When I was growing up, one of our family traditions was a trip to our local pumpkin patch. I always loved trying to find the best pumpkin, or at least one better than my brother’s. It was even more exciting when I found a pumpkin attached to a vine. This meant I could take my jackknife out of its holster and use it to cut the vine.
After finding the perfect pumpkin, we ventured into the store to buy caramel apples, homemade apple pies, and apple cider.
After a couple of hours, we jumped back into the family station wagon and headed home. Back in those days, there were no bounce houses, corn mazes, haunted houses, or pumpkin cannons. Just a good old-fashioned farm.
Fast forward to today. Many pumpkin farms are major attractions that draw people from near and far on a nice sunny day, especially when the favorite football team has a bye. If you’re taking your kids or grandkids to a pumpkin farm for the first time, here are some tips you may find helpful.
1. Research. If you’re going to a pumpkin farm for the first time, do your research.

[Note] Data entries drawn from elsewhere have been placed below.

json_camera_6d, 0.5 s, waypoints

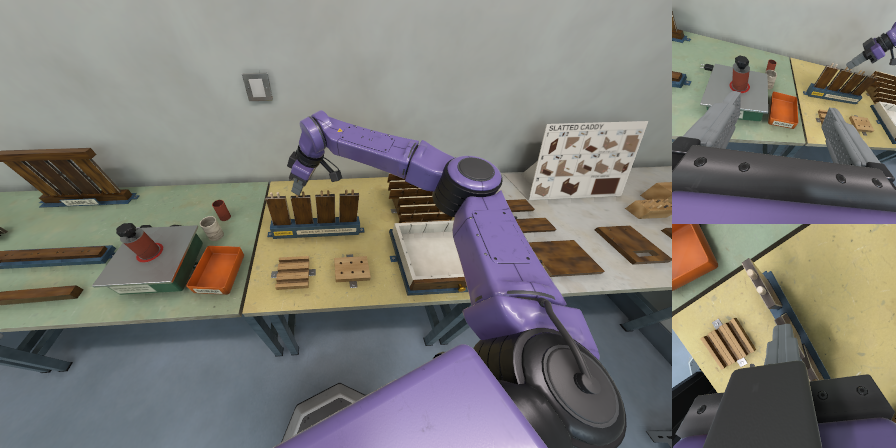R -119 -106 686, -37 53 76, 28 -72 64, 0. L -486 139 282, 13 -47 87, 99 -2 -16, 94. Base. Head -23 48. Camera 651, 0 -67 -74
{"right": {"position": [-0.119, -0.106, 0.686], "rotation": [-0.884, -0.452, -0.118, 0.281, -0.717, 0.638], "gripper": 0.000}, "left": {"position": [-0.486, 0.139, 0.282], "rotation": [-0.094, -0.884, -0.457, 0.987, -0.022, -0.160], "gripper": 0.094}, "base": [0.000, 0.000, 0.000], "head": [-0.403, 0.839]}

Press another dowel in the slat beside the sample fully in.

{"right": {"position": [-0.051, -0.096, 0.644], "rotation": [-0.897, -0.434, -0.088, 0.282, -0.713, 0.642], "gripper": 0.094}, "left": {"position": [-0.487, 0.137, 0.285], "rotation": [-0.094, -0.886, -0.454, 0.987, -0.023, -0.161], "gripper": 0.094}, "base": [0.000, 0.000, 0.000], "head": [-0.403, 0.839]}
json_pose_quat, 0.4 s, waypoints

Visit the website to find out:
- What activities are available;
- Food options;
- Admission and parking fees; and
- Hours of operation.
I remember taking my kids to a pumpkin farm when we were a young family. It was so expensive that instead of enjoying the day, I worried about the money spent and not having enough.
2. Encourage your kids to walk. I know this can be difficult because before you can utter the words, they’re gone. Their excitement is too much to contain. Keep in mind that during the year farming operations occur. The ground can be very uneven due to the heavy farming equipment. The uneven terrain, along with corn stalks and pumpkin vines, could trip them along the way. While you’d never expect a broken wrist or a twisted ankle at a pumpkin farm, it’s certainly possible.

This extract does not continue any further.